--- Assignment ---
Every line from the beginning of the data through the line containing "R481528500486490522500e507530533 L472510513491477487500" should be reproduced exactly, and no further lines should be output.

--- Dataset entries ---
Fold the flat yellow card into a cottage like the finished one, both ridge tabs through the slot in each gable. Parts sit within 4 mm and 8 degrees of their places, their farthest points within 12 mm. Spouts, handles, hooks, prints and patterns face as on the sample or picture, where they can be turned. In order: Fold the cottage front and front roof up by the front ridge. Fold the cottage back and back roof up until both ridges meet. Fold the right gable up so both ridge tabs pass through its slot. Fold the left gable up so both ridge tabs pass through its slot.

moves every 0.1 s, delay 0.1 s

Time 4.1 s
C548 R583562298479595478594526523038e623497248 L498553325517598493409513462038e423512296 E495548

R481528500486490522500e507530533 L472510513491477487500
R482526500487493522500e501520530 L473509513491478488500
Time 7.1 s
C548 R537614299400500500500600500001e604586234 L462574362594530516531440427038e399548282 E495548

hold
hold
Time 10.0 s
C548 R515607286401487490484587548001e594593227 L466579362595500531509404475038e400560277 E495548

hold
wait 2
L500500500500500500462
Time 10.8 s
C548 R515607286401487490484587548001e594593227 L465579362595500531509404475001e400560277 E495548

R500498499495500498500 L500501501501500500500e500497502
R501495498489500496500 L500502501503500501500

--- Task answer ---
Fold the flat yellow card into a cottage like the finished one, both ridge tabs through the slot in each gable. Parts sit within 4 mm and 8 degrees of their places, their farthest points within 12 mm. Spouts, handles, hooks, prints and patterns face as on the sample or picture, where they can be turned. In order: Fold the cottage front and front roof up by the front ridge. Fold the cottage back and back roof up until both ridges meet. Fold the right gable up so both ridge tabs pass through its slot. Fold the left gable up so both ridge tabs pass through its slot.

moves every 0.1 s, delay 0.1 s

Time 4.1 s
C548 R583562298479595478594526523038e623497248 L498553325517598493409513462038e423512296 E495548

R481528500486490522500e507530533 L472510513491477487500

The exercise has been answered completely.